Se c’è un settore destinato a crescere nei prossimi anni, è quello del food delivery, ossia delle consegne di cibo a domicilio, che, secondo gli studi di Rocket Internet (www.rocket-internet.com), nel 2019 varrà qualcosa come 90 miliardi di dollari, ossia il 16% dell’intero fatturato del comparto della ristorazione a livello globale. Ecco perché, su questo campo, la sfida tra i big dell’economia digitale si sta facendo quanto mai calda: da una parte “Uber” (www.uber.com), pronta a trasformare la sua rete capillare di autisti in pony express addetti alle consegne di pasti, espandendosi così ben oltre il ride-sharing.

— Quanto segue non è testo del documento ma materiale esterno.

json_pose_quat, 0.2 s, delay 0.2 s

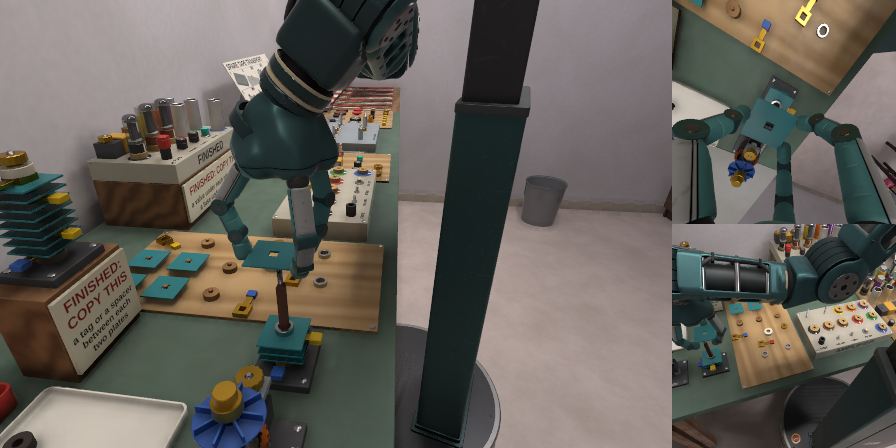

L’app americana infatti è pronta a lanciare “UberEats” in almeno dieci grandi città degli Stati Uniti, consentendo quindi agli utenti di ordinare cibo da una lista di ristoranti convenzionati e riceverlo poi a casa entro pochi minuti, sfruttando le corse degli autisti, come in realtà succede già in alcune metropoli durante l’orario del pranzo. Un modello certamente applicabile anche in altri mercati e, non a caso, Uber è già alla ricerca di un direttore generale a cui far gestire il servizio a Parigi. Dall’altra, il principale competitor, Amazon (www.amazon.com), il gigante di Jeff Bezos che, proprio in questi stessi giorni, ha annunciato l’intenzione di introdurre “Amazon Restaurants” anche a Chicago, per i clienti abbonati a Prime Now.
Nel Vecchio Continente, invece, sono attive in questo settore soprattutto aziende nazionali, con “Alloresto”, “Resto-Inn” e “Chronoresto” in Francia, “Take Eat Easy” in Belgio, “Deliveroo” in Gran Bretagna e “Foodora” in Germania.